I was helping one of my 13 year old swimmers to position his head and time his breathing better while he was practicing the UnderSwitch drill. He’s got a neurological impairment (cerebral palsy), but definitely no mental one. He’s full of daydreams and ideas and sometimes his mind seems to wonder out the window of the pool area. We work one-on-one but even then he sometimes gets this far off look and I wonder if he has registered what I’ve just said. But then the next moment he’ll plunge into the drill and show that he’s right on our chosen focus point.

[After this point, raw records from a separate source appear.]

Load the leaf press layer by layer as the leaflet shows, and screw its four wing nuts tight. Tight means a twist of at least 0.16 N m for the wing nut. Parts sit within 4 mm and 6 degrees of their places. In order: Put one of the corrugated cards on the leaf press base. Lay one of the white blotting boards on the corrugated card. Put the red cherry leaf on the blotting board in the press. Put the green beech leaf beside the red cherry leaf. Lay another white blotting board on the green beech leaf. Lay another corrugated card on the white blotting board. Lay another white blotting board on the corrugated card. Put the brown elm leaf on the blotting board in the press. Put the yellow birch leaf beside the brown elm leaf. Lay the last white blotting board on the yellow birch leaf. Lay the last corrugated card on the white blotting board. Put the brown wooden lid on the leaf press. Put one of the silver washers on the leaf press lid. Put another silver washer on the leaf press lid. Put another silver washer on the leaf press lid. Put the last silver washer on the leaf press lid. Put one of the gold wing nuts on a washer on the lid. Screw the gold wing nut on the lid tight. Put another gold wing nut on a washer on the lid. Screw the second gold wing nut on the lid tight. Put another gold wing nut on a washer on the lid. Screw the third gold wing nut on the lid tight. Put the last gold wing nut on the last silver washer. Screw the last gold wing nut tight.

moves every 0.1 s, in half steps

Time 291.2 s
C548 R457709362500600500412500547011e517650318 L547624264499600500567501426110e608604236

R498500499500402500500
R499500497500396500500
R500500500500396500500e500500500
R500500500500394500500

Today we’d just got done focusing on ‘patient hand’ while switching underwater. I was advising him to finish the stroke, then, once the arm was coming to rest at the side and he was feeling balanced, to turn his shoulder slightly, turn chin to shoulder to breath- because he had a tendency to rush to the next breath, tilting the head back which sent a crook in his body line, and sunk his feet. Then he looked up and grinned and said as if I’d told him a hundred times, “Oh, you mean a patient neck.”

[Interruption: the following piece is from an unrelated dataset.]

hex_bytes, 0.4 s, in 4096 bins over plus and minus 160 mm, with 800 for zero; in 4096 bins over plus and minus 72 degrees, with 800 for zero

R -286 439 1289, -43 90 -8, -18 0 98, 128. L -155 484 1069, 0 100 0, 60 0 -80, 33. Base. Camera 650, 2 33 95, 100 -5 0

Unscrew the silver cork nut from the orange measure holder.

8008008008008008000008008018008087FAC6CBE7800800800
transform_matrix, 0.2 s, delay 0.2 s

Uh, yeah. That’s exactly right! A ‘patient neck’. He had connected the concepts on his own, put it in his own words. He was improving wonderfully each week, but I didn’t realize how much he was really processing the concepts I shared each session. These are one of the more satisfying moments of a teacher’s day.
And sure enough, he glided into the next lap with a much more patient neck, keeping his balance, body line and his momentum.